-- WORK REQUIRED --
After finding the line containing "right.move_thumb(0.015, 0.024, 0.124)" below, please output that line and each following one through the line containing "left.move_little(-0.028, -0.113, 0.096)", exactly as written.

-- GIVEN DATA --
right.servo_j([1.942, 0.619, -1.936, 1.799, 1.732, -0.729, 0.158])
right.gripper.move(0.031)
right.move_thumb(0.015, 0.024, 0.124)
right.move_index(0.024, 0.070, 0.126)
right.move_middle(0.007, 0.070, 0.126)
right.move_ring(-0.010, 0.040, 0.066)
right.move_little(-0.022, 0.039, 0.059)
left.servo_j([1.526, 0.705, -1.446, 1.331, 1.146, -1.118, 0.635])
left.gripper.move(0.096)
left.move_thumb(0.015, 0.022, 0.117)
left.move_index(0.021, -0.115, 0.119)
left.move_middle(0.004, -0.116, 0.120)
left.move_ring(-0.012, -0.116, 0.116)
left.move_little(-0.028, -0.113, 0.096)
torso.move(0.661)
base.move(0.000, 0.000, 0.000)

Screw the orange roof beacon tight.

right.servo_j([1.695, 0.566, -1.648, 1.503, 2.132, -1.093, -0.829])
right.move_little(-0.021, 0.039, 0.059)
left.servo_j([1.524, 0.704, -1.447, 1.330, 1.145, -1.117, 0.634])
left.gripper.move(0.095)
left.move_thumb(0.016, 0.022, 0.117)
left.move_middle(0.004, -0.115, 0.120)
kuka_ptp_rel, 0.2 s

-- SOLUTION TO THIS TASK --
right.move_thumb(0.015, 0.024, 0.124)
right.move_index(0.024, 0.070, 0.126)
right.move_middle(0.007, 0.070, 0.126)
right.move_ring(-0.010, 0.040, 0.066)
right.move_little(-0.022, 0.039, 0.059)
left.servo_j([1.526, 0.705, -1.446, 1.331, 1.146, -1.118, 0.635])
left.gripper.move(0.096)
left.move_thumb(0.015, 0.022, 0.117)
left.move_index(0.021, -0.115, 0.119)
left.move_middle(0.004, -0.116, 0.120)
left.move_ring(-0.012, -0.116, 0.116)
left.move_little(-0.028, -0.113, 0.096)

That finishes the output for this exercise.